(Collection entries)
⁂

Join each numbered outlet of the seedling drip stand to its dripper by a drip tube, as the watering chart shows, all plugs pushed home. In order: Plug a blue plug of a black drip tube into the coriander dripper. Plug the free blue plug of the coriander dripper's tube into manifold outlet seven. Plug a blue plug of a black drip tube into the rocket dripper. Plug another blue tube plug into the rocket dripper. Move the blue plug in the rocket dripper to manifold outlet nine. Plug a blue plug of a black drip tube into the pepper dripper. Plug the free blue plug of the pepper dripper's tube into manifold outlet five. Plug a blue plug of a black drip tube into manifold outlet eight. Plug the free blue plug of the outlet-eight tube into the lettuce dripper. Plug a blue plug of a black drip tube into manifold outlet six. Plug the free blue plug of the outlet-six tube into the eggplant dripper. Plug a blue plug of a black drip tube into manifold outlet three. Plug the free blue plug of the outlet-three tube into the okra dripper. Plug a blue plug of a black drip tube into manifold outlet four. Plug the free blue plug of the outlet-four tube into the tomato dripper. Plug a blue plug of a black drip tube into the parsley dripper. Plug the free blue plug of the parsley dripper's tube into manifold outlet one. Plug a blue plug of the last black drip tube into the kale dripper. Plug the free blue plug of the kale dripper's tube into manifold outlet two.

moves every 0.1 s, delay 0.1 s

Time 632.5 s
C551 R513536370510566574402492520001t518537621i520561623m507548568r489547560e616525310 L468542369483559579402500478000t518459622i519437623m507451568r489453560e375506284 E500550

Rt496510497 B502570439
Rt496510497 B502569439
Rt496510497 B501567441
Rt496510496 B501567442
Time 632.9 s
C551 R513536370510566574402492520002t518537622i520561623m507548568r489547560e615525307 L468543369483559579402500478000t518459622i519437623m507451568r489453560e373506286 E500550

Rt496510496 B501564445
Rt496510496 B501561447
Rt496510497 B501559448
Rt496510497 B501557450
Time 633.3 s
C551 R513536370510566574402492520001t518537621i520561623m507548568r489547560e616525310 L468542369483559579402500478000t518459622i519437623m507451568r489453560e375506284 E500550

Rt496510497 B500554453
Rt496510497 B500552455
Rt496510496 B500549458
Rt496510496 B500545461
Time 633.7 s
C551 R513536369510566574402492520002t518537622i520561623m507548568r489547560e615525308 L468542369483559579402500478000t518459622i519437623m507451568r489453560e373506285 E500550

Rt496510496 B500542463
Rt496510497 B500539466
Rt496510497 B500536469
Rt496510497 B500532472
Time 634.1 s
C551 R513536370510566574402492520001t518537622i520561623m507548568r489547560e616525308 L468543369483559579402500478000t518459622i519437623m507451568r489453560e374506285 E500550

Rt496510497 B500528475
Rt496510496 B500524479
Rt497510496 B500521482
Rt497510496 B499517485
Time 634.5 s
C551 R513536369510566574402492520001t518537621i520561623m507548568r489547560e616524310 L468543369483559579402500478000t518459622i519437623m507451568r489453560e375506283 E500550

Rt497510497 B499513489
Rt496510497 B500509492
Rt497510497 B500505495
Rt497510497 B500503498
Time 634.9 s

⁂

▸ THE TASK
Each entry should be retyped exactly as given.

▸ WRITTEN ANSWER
Join each numbered outlet of the seedling drip stand to its dripper by a drip tube, as the watering chart shows, all plugs pushed home. In order: Plug a blue plug of a black drip tube into the coriander dripper. Plug the free blue plug of the coriander dripper's tube into manifold outlet seven. Plug a blue plug of a black drip tube into the rocket dripper. Plug another blue tube plug into the rocket dripper. Move the blue plug in the rocket dripper to manifold outlet nine. Plug a blue plug of a black drip tube into the pepper dripper. Plug the free blue plug of the pepper dripper's tube into manifold outlet five. Plug a blue plug of a black drip tube into manifold outlet eight. Plug the free blue plug of the outlet-eight tube into the lettuce dripper. Plug a blue plug of a black drip tube into manifold outlet six. Plug the free blue plug of the outlet-six tube into the eggplant dripper. Plug a blue plug of a black drip tube into manifold outlet three. Plug the free blue plug of the outlet-three tube into the okra dripper. Plug a blue plug of a black drip tube into manifold outlet four. Plug the free blue plug of the outlet-four tube into the tomato dripper. Plug a blue plug of a black drip tube into the parsley dripper. Plug the free blue plug of the parsley dripper's tube into manifold outlet one. Plug a blue plug of the last black drip tube into the kale dripper. Plug the free blue plug of the kale dripper's tube into manifold outlet two.

moves every 0.1 s, delay 0.1 s

Time 632.5 s
C551 R513536370510566574402492520001t518537621i520561623m507548568r489547560e616525310 L468542369483559579402500478000t518459622i519437623m507451568r489453560e375506284 E500550

Rt496510497 B502570439
Rt496510497 B502569439
Rt496510497 B501567441
Rt496510496 B501567442
Time 632.9 s
C551 R513536370510566574402492520002t518537622i520561623m507548568r489547560e615525307 L468543369483559579402500478000t518459622i519437623m507451568r489453560e373506286 E500550

Rt496510496 B501564445
Rt496510496 B501561447
Rt496510497 B501559448
Rt496510497 B501557450
Time 633.3 s
C551 R513536370510566574402492520001t518537621i520561623m507548568r489547560e616525310 L468542369483559579402500478000t518459622i519437623m507451568r489453560e375506284 E500550

Rt496510497 B500554453
Rt496510497 B500552455
Rt496510496 B500549458
Rt496510496 B500545461
Time 633.7 s
C551 R513536369510566574402492520002t518537622i520561623m507548568r489547560e615525308 L468542369483559579402500478000t518459622i519437623m507451568r489453560e373506285 E500550

Rt496510496 B500542463
Rt496510497 B500539466
Rt496510497 B500536469
Rt496510497 B500532472
Time 634.1 s
C551 R513536370510566574402492520001t518537622i520561623m507548568r489547560e616525308 L468543369483559579402500478000t518459622i519437623m507451568r489453560e374506285 E500550

Rt496510497 B500528475
Rt496510496 B500524479
Rt497510496 B500521482
Rt497510496 B499517485
Time 634.5 s
C551 R513536369510566574402492520001t518537621i520561623m507548568r489547560e616524310 L468543369483559579402500478000t518459622i519437623m507451568r489453560e375506283 E500550

Rt497510497 B499513489
Rt496510497 B500509492
Rt497510497 B500505495
Rt497510497 B500503498
Time 634.9 s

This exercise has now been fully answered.